Vascular injury following spinal cord injury (SCI) can significantly exacerbate secondary SCI and result in neurological dysfunction. Strategies targeting angiogenesis have demonstrated potential in enhancing functional recovery post-SCI. In the context of angiogenesis, the CD146⁺ and CD271⁺ subpopulations of mesenchymal stem cells (MSCs) have been recognized for their angiogenic capabilities in tissue repair. Small extracellular vesicles (sEVs) derived from MSCs are nanoscale vesicles containing rich bioactive components that play a crucial role in tissue regeneration. However, the precise role of sEVs derived from CD146⁺CD271⁺ UCMSCs (CD146⁺CD271⁺ UCMSC-sEVs) in SCI remain unclear.

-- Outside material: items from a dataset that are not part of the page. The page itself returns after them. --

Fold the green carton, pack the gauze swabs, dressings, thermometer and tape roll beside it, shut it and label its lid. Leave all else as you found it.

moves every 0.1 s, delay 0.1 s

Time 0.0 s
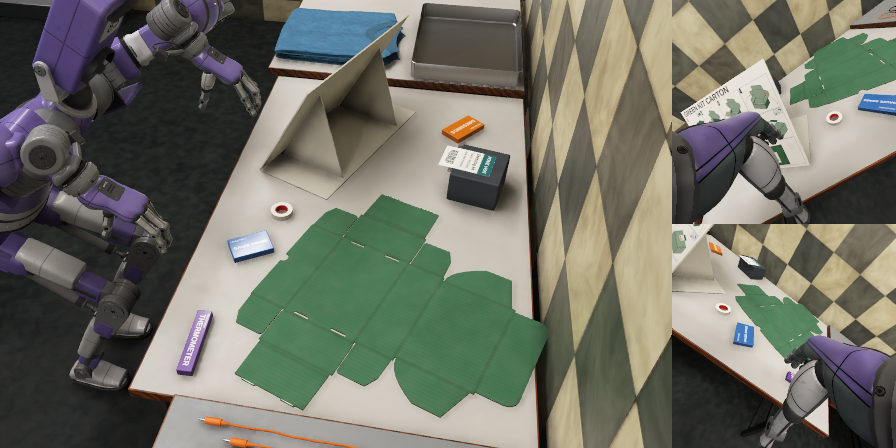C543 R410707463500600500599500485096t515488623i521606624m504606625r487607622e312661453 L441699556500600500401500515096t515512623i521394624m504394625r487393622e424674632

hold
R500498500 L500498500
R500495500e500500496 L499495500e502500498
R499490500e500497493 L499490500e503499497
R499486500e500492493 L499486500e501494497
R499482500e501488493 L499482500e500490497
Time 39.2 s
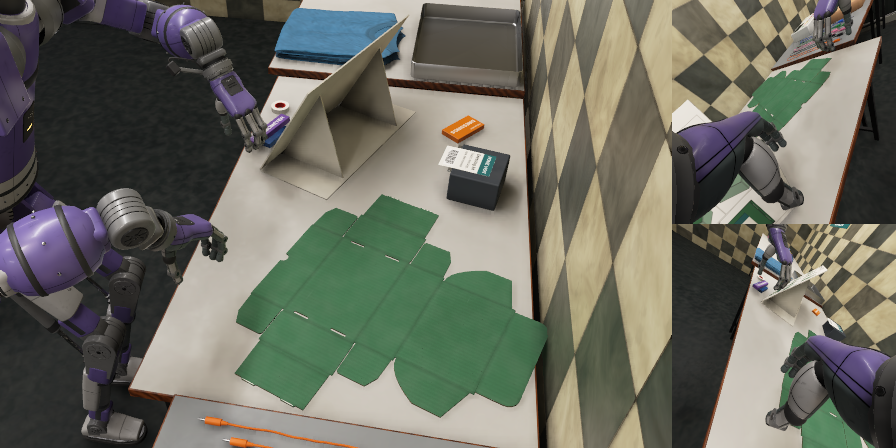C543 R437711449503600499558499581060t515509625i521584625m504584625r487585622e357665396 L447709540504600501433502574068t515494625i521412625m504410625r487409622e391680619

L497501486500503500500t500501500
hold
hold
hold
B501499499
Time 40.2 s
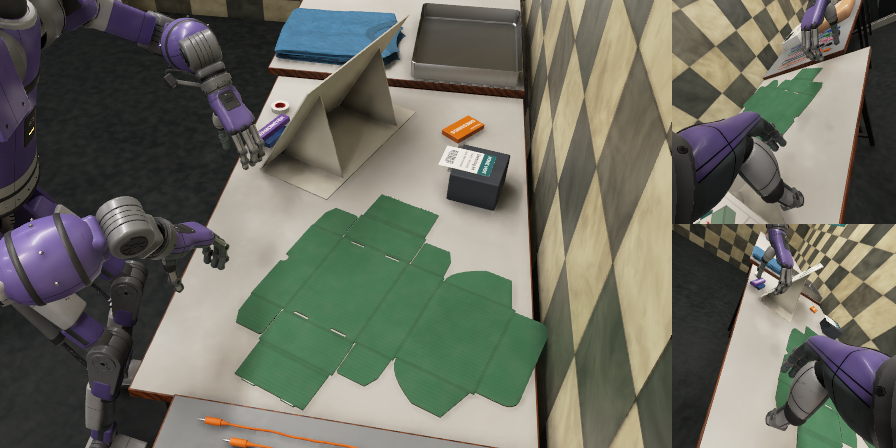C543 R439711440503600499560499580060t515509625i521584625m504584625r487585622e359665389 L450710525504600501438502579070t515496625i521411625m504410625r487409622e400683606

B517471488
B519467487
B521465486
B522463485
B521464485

In this study, CD146⁺CD271⁺ UCMSC-sEVs were non-invasively administered via intranasal delivery, demonstrating a significant capacity to stimulate angiogenesis and improve functional recovery in mice following SCI. Furthermore, in vitro assessments revealed the effective enhancement of migration and tube formation capabilities of the murine brain microvascular endothelial cell line (bEnd.3) by CD146⁺CD271⁺UCMSC-sEVs. MicroRNA array analysis confirmed significant enrichment of multiple microRNAs within CD146⁺CD271⁺ UCMSC-sEVs. Subsequent in vivo and in vitro experiments demonstrated that CD146⁺CD271⁺ UCMSC-sEVs promote enhanced angiogenesis and improved functional recovery mediated by miR-27a-3p. Further mechanistic studies revealed that miR-27a-3p sourced from CD146⁺CD271⁺ UCMSC-sEVs enhances migration and tube formation of bEnd.3 cells in vitro by suppressing the expression of Delta Like Canonical Notch Ligand 4 (DLL4), thereby promoting angiogenesis in vivo. Collectively, our results demonstrate that a crucial role of CD146⁺CD271⁺ UCMSC-sEVs in inhibiting DLL4 through the transfer of miR-27a-3p, which leads to the promotion of angiogenesis and improved functional recovery after SCI.

Keywords: Angiogenesis; Melanoma cell adhesion molecule; Small extracellular vesicles; Spinal cord injury; Umbilical cord mesenchymal stem cell.